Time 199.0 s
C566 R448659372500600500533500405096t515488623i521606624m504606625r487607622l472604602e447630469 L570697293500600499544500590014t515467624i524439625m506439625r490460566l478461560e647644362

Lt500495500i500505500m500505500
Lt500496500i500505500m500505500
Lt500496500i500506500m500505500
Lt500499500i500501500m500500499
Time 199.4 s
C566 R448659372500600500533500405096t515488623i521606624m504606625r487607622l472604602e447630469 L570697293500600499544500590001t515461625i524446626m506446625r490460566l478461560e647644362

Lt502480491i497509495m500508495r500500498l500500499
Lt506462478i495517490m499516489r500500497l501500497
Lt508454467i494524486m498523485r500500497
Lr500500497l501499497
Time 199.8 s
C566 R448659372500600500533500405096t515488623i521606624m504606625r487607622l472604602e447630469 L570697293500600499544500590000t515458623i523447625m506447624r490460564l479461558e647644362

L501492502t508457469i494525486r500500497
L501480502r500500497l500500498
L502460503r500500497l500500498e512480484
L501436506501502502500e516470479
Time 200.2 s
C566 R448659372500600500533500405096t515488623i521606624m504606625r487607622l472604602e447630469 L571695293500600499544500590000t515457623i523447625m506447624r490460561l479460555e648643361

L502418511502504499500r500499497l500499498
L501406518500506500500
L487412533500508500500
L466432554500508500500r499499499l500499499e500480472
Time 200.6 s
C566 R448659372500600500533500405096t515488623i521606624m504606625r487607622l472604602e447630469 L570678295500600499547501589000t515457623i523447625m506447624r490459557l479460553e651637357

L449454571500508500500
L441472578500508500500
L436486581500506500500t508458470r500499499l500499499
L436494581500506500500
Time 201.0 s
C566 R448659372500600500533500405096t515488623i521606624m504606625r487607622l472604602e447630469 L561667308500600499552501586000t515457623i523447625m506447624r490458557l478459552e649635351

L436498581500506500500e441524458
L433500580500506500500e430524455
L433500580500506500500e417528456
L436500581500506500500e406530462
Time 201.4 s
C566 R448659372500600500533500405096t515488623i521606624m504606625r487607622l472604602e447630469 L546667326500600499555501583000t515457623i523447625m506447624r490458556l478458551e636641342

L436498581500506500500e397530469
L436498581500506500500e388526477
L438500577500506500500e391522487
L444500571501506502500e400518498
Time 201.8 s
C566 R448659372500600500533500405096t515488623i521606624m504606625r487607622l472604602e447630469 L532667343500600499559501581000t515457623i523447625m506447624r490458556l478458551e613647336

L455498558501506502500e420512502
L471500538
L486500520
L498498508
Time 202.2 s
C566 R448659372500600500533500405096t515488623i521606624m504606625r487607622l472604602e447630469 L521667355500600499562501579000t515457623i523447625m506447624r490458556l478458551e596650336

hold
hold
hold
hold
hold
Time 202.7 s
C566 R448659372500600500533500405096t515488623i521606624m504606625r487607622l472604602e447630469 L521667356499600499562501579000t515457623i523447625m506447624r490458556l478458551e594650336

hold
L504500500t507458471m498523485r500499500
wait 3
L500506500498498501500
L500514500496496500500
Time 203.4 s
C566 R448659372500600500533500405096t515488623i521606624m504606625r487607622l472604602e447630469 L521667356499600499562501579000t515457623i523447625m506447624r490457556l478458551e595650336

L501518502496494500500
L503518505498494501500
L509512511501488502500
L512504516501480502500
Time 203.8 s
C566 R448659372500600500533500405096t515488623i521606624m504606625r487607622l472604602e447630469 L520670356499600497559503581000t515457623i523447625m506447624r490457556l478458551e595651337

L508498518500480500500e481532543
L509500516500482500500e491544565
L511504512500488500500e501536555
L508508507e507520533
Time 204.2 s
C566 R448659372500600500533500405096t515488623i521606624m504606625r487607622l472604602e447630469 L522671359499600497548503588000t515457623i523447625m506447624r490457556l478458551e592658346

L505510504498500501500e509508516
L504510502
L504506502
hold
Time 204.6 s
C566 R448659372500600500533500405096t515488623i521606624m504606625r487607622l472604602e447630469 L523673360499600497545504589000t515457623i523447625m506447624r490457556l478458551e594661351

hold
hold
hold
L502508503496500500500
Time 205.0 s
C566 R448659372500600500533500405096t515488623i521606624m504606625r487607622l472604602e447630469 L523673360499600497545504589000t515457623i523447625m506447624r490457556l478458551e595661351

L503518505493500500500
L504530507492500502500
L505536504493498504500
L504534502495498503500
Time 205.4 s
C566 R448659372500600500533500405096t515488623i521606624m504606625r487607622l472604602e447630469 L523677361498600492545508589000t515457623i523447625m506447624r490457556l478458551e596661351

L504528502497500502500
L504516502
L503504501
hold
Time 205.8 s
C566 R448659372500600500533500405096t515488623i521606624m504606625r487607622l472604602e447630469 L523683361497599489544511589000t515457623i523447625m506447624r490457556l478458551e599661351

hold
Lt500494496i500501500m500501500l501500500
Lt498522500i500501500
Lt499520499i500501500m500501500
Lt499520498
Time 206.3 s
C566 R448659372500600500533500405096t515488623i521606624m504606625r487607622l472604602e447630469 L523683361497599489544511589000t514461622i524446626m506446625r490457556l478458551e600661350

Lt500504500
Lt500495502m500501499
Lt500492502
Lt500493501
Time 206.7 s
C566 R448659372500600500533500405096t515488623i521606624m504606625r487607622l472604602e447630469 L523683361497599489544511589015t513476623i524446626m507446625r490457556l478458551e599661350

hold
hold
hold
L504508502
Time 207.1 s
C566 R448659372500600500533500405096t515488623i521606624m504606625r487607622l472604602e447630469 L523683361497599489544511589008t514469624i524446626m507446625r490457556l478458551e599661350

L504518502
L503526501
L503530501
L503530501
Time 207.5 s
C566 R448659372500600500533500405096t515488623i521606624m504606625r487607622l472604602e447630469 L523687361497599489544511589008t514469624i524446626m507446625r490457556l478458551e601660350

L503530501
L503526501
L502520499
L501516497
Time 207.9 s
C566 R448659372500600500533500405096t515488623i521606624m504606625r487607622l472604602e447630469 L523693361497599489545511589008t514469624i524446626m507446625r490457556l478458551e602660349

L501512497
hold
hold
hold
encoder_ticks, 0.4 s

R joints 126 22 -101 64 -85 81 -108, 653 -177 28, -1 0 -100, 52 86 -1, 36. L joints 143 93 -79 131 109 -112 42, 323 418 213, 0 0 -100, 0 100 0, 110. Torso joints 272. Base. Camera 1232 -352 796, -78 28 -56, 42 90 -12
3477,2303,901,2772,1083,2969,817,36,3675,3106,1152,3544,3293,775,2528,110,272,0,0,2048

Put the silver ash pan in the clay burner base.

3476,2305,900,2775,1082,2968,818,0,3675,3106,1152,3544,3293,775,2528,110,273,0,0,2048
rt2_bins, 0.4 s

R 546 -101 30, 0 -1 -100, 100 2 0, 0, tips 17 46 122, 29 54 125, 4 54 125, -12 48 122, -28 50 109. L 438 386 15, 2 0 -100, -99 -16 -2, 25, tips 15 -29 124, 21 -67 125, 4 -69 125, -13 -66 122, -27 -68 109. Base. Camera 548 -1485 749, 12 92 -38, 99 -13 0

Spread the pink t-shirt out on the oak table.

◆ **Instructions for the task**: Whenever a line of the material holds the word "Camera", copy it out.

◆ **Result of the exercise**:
R joints 126 22 -101 64 -85 81 -108, 653 -177 28, -1 0 -100, 52 86 -1, 36. L joints 143 93 -79 131 109 -112 42, 323 418 213, 0 0 -100, 0 100 0, 110. Torso joints 272. Base. Camera 1232 -352 796, -78 28 -56, 42 90 -12
R 546 -101 30, 0 -1 -100, 100 2 0, 0, tips 17 46 122, 29 54 125, 4 54 125, -12 48 122, -28 50 109. L 438 386 15, 2 0 -100, -99 -16 -2, 25, tips 15 -29 124, 21 -67 125, 4 -69 125, -13 -66 122, -27 -68 109. Base. Camera 548 -1485 749, 12 92 -38, 99 -13 0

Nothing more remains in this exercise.